= Sound Stage 7 =

US record label

Sound Stage 7 was an American, Nashville, Tennessee based record label of the 1960s and 1970s, noted mainly for its soul music releases. The label's biggest star was Joe Simon, who placed numerous singles on the US R&B and pop charts during his 1965–1970 tenure.

==History==
===Early era (1963–65)===
The label was founded in 1963 by Fred Foster, who had already achieved a measure of success as the founder of Monument Records. Monument was known primarily as a country and pop label. Sound Stage 7 was founded specifically to house artists who were more oriented towards R&B, although in its very early years the label was also home to several pop acts.

Despite releasing singles by dozens of artists, for the first two years that the company was in operation, the only Sound Stage 7 musicians to reach the U.S. Top 40 were The Dixie Belles, who had a #9 U.S. pop hit in 1963 with "(Down At) Papa Joe's", and also scored a #15 pop hit with follow-up single "Southtown U.S.A." The Dixie Belles were produced by Bill Justis. The group broke up after their third single failed to hit the Billboard Hot 100. Their only other artist to chart during this period were The Monarchs, who had a minor hit with "Look Homeward Angel" (#47) in early 1964.

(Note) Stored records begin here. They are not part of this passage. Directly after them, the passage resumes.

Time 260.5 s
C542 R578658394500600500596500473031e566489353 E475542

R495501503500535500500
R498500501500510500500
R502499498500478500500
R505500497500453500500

===The John Richbourg era (1965–70)===
In mid-1965, Foster struck a deal with John Richbourg who became the label's head of A&R. From this point on, Sound Stage 7 was strictly a soul and R&B label, and almost all of the label's output was produced by Richbourg under the aegis of his JR Enterprises company. Also working for JR Enterprises was the songwriter, co-producer and occasional recording artist, Allen Orange, who was Richbourg's right-hand man until the late 1960s.

Richbourg's biggest commercial success was bringing Joe Simon to the label in 1966. Simon had already scored two hits on Vee-Jay Records in 1964 and 1965, but was left without a recording contract when that label folded. Richbourg produced fifteen singles for Simon on the label between 1966 and 1970. All of them would make the U.S. pop and/or R&B charts. Simon's biggest success on the label was his 1969 hit "The Chokin' Kind", which hit #1 on the R&B charts, and #13 pop, and sold over a million copies.

The only other charting artists on the label between 1965 and 1970 were Ella Washington and Roscoe Shelton, both of whom had one charting R&B single apiece. Washington and Shelton were also the only artists (other than Simon) to release an album on Sound Stage 7 between 1965 and 1970. Although Sound Stage 7 released over a hundred singles during this era, the label only released eight albums, six of which were by Simon.

Other notable artists on the label during this era, who had chart success either before, or after, their stay at Sound Stage 7 included Roscoe Robinson, Arthur Alexander, Ivory Joe Hunter, Roscoe Shelton, Sir Latimore Brown, and Sam Baker.

Richbourg's production deal with Sound Stage 7 ended in 1970, and Simon left the label the same year. Orange, who had contributed to the label as a songwriter and co-producer also left the company in the late 1960s to form his own label, House of Orange Records.

===Richbourg's return, and label dissolution (1971-1977)===
Sound Stage 7 was dormant until late 1971, when Richbourg resumed producing material for the label, albeit at a reduced rate. From 1971 through 1976, Sound Stage 7 only issued twenty one singles. Post-1970, Richbourg devoted much of his production activity to artists at his own labels (Seventy Seven and Sound Plus), as well as producing material for Joe Simon at Simon's new label, Spring.

Joining JR Enterprises as Richbourg's right-hand man was Jackey Beavers. Beavers performed much the same function as Orange had in the 1960s, being a frequent songwriter and co-producer of Sound Stage 7 recordings, as well an occasional recording artist in his own right.

Notable artists on the label's roster during the 1970s included Betty Everett and Ann Sexton. However, the label's only charting artist from 1971 to 1976 was once again Joe Simon – even though Simon had left the label in 1970. Nevertheless, Simon hit with the single "Misty Blue" in 1972; the previously unreleased track had been recorded several years earlier, while Simon was still under contract to Sound Stage 7.

In 1977, Ann Sexton charted on the R&B chart with "I'm His Wife (You're Just A Friend)". This would be the label's final hit. Sound Stage 7's final release was the Betty Everett single "Prophecy", released in late 1977.

===Reissued material (1978–present)===
As part of the deal he made with Foster, Richbourg retained the rights to all the recordings he produced for the label. Various compilation albums have been issued over the years of Sound Stage 7 material, almost all of it drawing on the recordings controlled by JR Enterprises. Much of the Foster-controlled material has yet to see reissue.